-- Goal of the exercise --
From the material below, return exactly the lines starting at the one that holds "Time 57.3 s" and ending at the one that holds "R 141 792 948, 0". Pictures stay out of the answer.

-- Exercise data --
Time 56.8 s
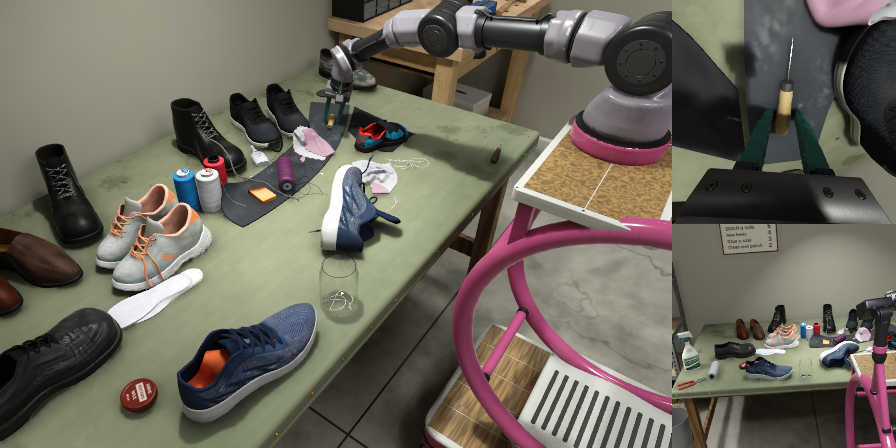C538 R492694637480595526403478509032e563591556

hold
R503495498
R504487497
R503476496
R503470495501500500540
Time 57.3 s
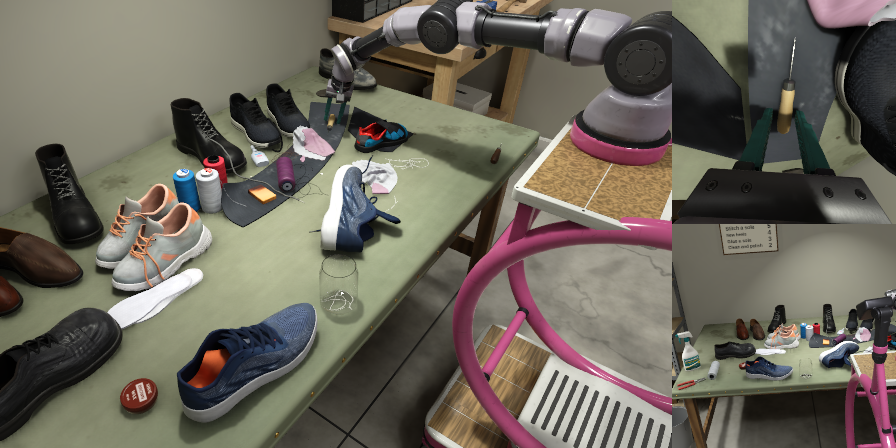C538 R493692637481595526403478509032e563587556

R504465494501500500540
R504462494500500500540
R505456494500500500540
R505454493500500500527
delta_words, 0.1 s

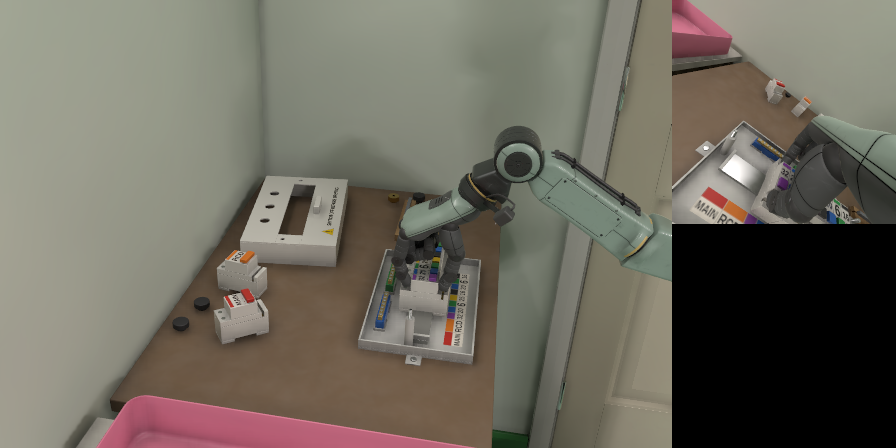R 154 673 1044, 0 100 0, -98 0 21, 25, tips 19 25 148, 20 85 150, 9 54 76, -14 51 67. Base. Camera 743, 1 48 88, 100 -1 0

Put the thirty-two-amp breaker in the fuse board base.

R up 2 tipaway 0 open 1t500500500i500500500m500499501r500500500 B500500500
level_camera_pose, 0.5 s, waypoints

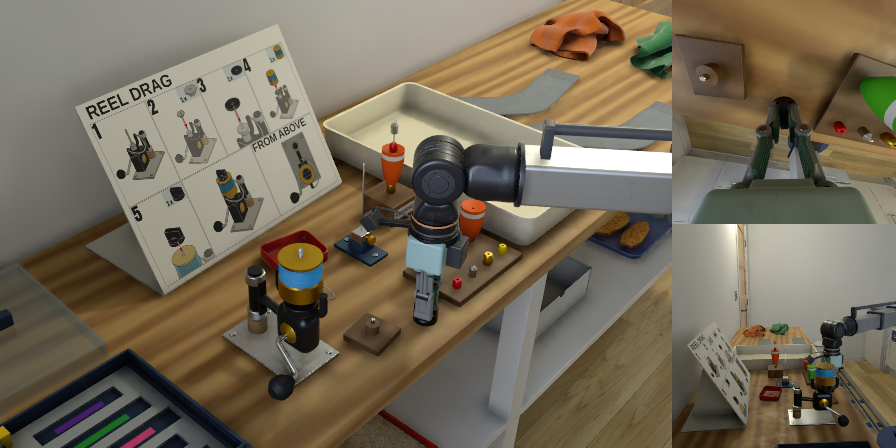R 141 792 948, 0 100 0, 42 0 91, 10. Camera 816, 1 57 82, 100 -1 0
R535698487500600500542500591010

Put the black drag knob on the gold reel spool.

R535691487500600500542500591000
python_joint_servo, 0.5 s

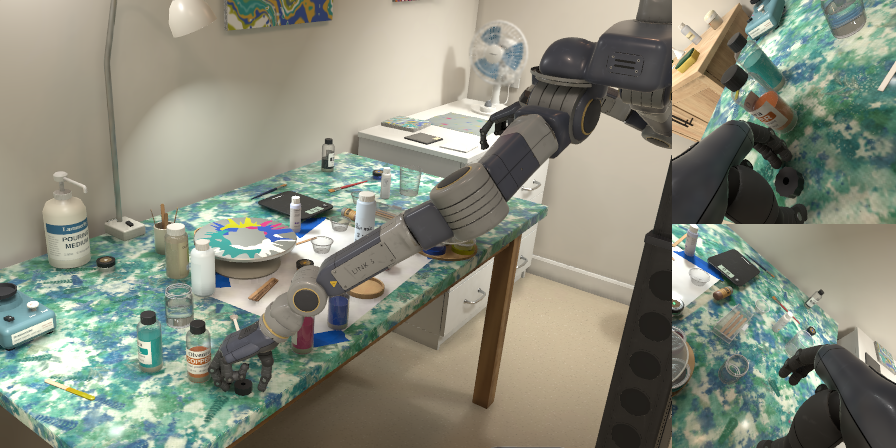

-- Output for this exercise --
Time 57.3 s
C538 R493692637481595526403478509032e563587556

R504465494501500500540
R504462494500500500540
R505456494500500500540
R505454493500500500527
delta_words, 0.1 s

R 154 673 1044, 0 100 0, -98 0 21, 25, tips 19 25 148, 20 85 150, 9 54 76, -14 51 67. Base. Camera 743, 1 48 88, 100 -1 0

Put the thirty-two-amp breaker in the fuse board base.

R up 2 tipaway 0 open 1t500500500i500500500m500499501r500500500 B500500500
level_camera_pose, 0.5 s, waypoints

R 141 792 948, 0 100 0, 42 0 91, 10. Camera 816, 1 57 82, 100 -1 0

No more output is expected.